As their food supply declined, ferret populations suffered as well. In the 1970s, scientists tried to breed ferrets in captivity and introduce them into the wild. Their efforts failed, and biologists thought the animals had become extinct.
Then, in 1981, a rancher’s dog discovered black-footed ferrets near a town called Meeteetse, in northwest Wyoming. State wildlife managers trapped as many of the animals as they could. In total, they nabbed 18. Scientists from the Smithsonian Institution’s National Zoological Park in Washington, D.C., then attempted to get these survivors to breed.
The researchers eventually persuaded seven ferrets to breed. Over many generations, the group and its offspring have successfully produced more than 4,800 animals.
The first 228 individuals that came out of the program went to live in the Shirley Basin. Soon after, disease struck prairie dogs living in the area. Surprisingly, the ferrets got sick, too.
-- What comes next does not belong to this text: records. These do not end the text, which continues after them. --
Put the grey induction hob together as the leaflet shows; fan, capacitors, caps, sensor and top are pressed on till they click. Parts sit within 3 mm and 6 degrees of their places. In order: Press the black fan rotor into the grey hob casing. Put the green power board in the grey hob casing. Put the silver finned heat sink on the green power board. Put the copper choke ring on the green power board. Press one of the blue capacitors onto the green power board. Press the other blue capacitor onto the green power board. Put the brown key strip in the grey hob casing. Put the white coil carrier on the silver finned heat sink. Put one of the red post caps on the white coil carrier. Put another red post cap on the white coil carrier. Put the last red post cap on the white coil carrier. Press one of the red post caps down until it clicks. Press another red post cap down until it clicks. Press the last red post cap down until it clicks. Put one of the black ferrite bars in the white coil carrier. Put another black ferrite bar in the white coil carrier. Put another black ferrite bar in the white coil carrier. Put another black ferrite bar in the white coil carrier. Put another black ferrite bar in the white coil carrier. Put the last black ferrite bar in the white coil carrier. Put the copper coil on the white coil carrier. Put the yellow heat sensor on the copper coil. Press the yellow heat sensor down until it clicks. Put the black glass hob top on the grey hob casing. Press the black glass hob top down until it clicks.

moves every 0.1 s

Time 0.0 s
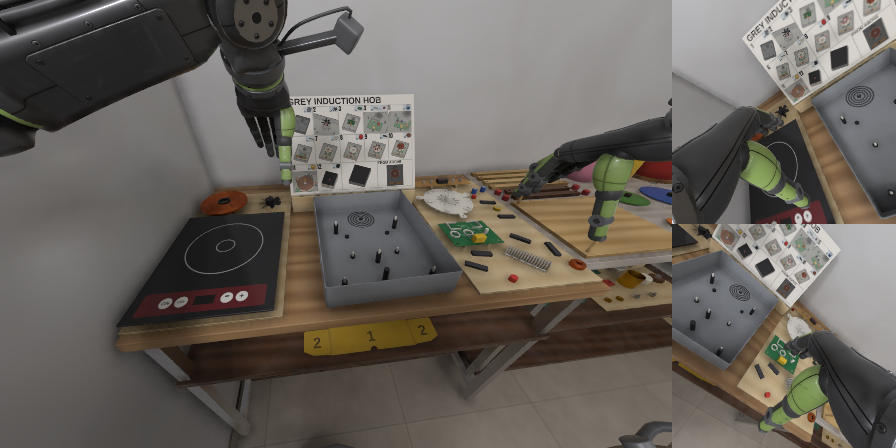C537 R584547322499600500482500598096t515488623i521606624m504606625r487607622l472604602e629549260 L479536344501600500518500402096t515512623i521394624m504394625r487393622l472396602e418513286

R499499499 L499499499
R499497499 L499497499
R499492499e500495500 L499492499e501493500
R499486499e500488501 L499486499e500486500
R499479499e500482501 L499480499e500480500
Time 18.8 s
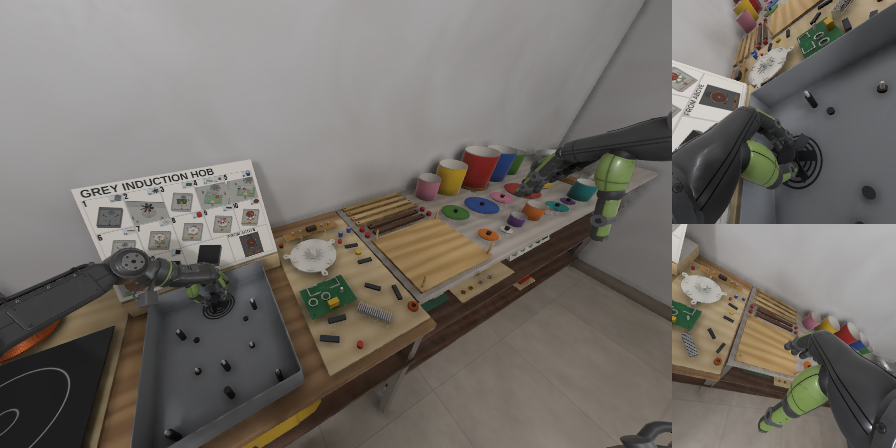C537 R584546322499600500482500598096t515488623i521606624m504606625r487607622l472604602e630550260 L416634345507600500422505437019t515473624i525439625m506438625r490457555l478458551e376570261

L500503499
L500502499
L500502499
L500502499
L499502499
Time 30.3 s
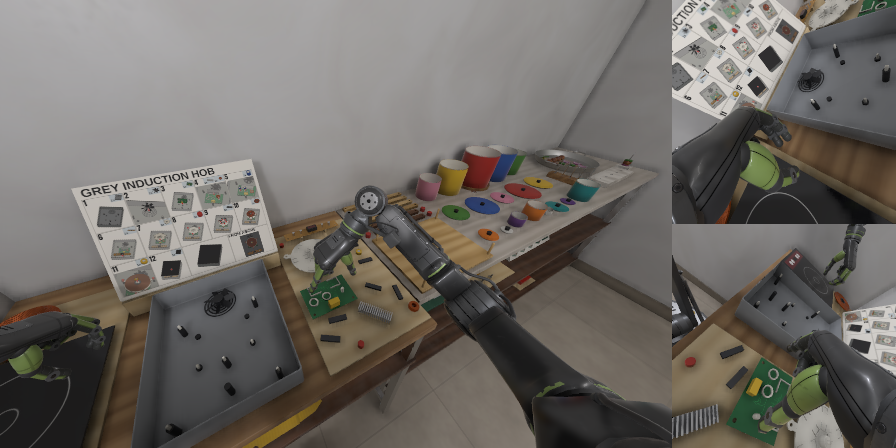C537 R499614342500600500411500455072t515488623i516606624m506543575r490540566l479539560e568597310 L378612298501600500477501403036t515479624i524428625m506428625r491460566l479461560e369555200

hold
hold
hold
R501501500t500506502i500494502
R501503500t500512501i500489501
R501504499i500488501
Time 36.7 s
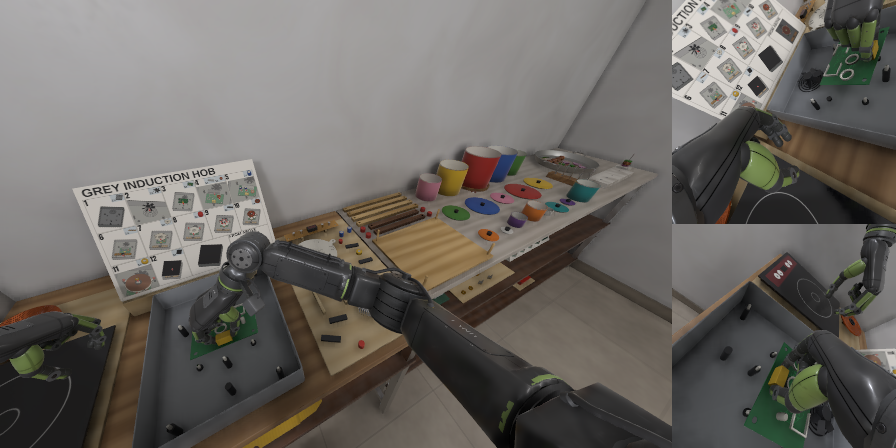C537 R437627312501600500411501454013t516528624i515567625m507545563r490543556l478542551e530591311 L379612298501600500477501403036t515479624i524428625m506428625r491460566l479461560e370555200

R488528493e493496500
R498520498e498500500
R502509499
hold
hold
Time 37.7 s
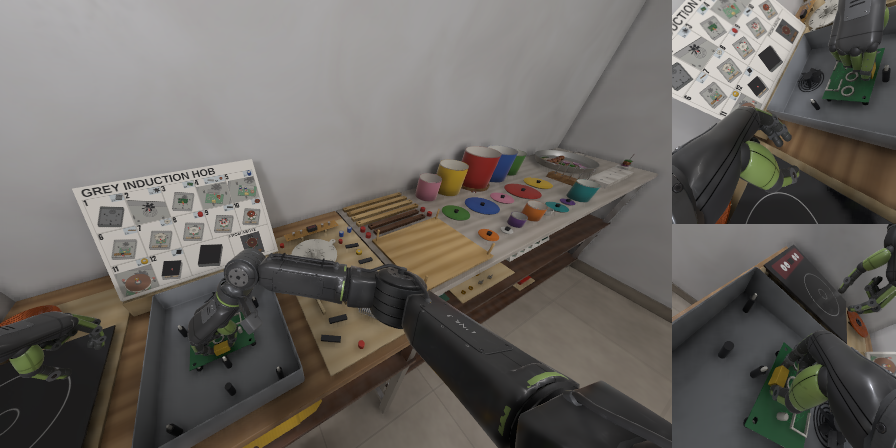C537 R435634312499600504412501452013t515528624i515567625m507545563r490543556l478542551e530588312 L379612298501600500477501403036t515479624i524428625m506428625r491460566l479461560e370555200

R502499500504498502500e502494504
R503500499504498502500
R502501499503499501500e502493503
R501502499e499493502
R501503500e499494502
Since then, biologists have taken ferrets that were raised in captivity and introduced them in 12 other places. At least two of these populations seem to be doing well. To know for sure if the reintroductions are working, scientists will have to carefully survey the animals and their progress, says Philip J. Seddon of the University of Otago in Dunedin, New Zealand.
In the “bad old days of species reintroductions,” he says, scientists had the wrong attitude of “Let’s just chuck them out there and come back later to see if any survived.”
Another key to ferret survival is habitat protection. Without enough space to roam in and food to eat, the animals will suffer again.